异变
    在这方面,青述还是不会硬犟的。

    借助“八万春”睡到了日上三竿,神情恍惚的青述没忘记云约的叮嘱,摸了摸自己快要睡扁了的脸,便直接坐在床上运起了灵力。

    这一觉睡得久了点,久到灵力运转时,连后背上每一寸肌肉的松弛感都清晰可辨。

    只是时间不巧,还没等他仔细感受一番这久违的放松,门外便传来了轻缓的敲门声。

    “宗主。”,他听到洛泽小声喊。声音不重,但足以让醒来的他听清楚。

    青述在床沿动了动腿,心底居然升起来一丝犹豫:想来也没什么要紧事,要不然自己就……偷个懒?

    洛泽在门口等了片刻,没得到回应,刚准备转身离开,面前的门便“吱呀”一声开了。赤着脚站在门里的青述显然是才从床上起身,连发丝都只是随意地拢在一侧,声音略显沙哑,眉目间却是依旧温和,“什么事,进来说吧。”

    淡淡的荷花香味从缝隙里飘出,洛泽近在咫尺,下意识倒吸了口气,脱口而出:“好香!”

    青述手扶着门框,眉梢微蹙:“?”

    洛泽伸手蹭蹭鼻子,抬眼觑他神色,略显局促地解释道:“宗主,青还小师兄说是要出蓬莱洲一趟,聂师叔不许,所以特意让我来求您……”

    青述没说好,也没说不好,只是意味深长地瞧了他一眼,便转身往房里走去。

    “他怎么自己不来?”

    洛泽没看明白他眼神里的意思,只嘿嘿一笑,便跟上去,“他说林师叔新炼了炉丹,似乎是更适合妖修,所以差他帮忙,给白师叔送去。”

    这话一出,青述顿时便了然了。

    好啊,怪不得不敢自己来找他,原来又是这件事!!

    这白师叔,便是从前和林远结缘的那位妖修,白落。虽然她行事令人费解,但宗内弟子出于对林师叔的“关爱”,面上还是称呼白落一声“师叔”。而林远也算是死性不改,常年扑在丹炉前,炼出来的一半都是针对妖修的“特效丹”,不知情的人瞧了,还以为两人感情甚笃,正浓情蜜意呢。

    至于他这师弟青还,则不知道为什么,被林远师叔选定,成了他鸳鸯二人间送药送信的桥梁了。

    “什么时候的事了”,青述揉了揉额角,在一边的矮几旁坐下,“你来找过我几次了?”

    洛泽紧跟着他蹲坐在旁边,眼疾手快地抄起了矮几上的木梳。

    “一个时辰前!”,洛泽十分得意。

    他这是在得意什么?青述愕然,旋即心头冒火,一把将木梳从他手里抢出来,“胡闹!练你的剑去!”

    洛泽没能得逞,只好偷偷噘了噘嘴,便从怀里掏出来一封撒着银箔的信封。

    “还有一件事,宗主,早间万载宗的来信。”

    话音刚落,那封制式古朴的信封便被少年压在掌心,缓缓推了过来。而青述的视线,也停在了信封头上的几个黑漆大字上。

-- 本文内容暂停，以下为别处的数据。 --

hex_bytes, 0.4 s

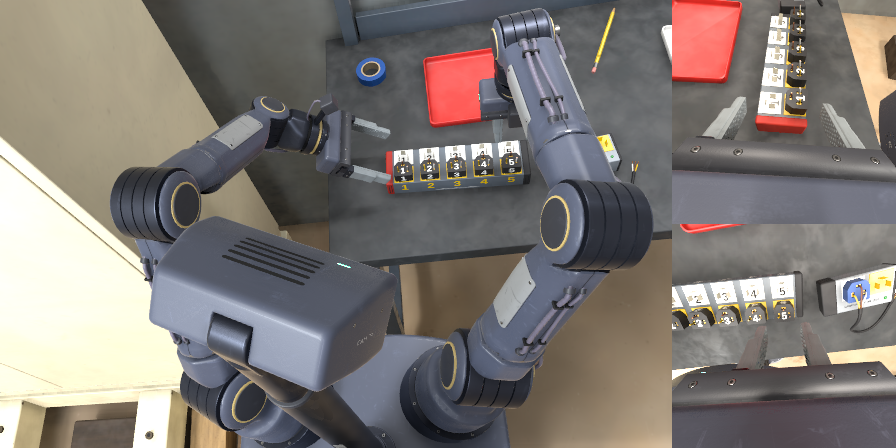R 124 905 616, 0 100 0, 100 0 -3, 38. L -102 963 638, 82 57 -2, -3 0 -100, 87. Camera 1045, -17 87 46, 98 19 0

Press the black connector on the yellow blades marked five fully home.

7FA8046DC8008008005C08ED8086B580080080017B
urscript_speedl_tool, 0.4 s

    青还的事倒是不着急,他这边不松口,聂师叔那边想必也不会放人,只是这万载宗……难不成与柳娘和陈奚的事有关?

    心头疑窦顿生,青述索性放下木梳,当即拆起了信。

    现今许多宗门都改良了传信方式,例如蓬莱洲的“飞鸥”,无界宗的“符鸟”,不仅高效,而且加入灵力也可降低辨别真伪的难度。只有万载宗,仍保持着这种最经典的传信方式,连字都是人一个个写上去的,甚至宗内还专门设了相关的通信司,只做写信收信这一件事。

    信纸展开,洋洋洒洒写了一整页,字迹娟秀言辞谨慎,只可惜有用的信息只有一句。

    宗内有异,老祖出关,论道会来不了了。

    读完这一整页,青述只觉得头皮发紧。

    不,头皮是真的在痛。

    那洛泽趁他读信的功夫,偷偷又把梳子摸到了手,现在正试图给他束发呢!

    望着镜中自己头顶歪歪扭扭的发髻,青述倒吸一口冷气,终于抬起一脚踹在了洛泽的屁股上。

    “滚出去!”

    洛泽捂着屁股滚了,只是还没等青述重新把发髻挽好,这人便又一阵风似的从偏门刮进来了。

    不过这次,他的脸上却没有了方才的轻松和随性。

    “宗主,楚南城出现大批魔修暴动,正无差别地攻击城内百姓……其中混着几个高阶魔族,驻城弟子已……死伤过半了。”

    青述一愣,手里的珍珠发簪登时偏了位置。痛感从发根传来,他眯了眯眼,干脆将发簪抽出,扔在桌上。旋即起身,从龙门架上抄过外衣披上,一边抬抬手,示意洛泽继续说。

    “临近驻守的弟子接到信号已经赶去了,只是那几个魔族实在难对付,恐怕……也坚持不了太久。”

    “魔族姿容特异,是从何处进的城?”,青述语气发冷,“护城的阵法难道也被破了吗?”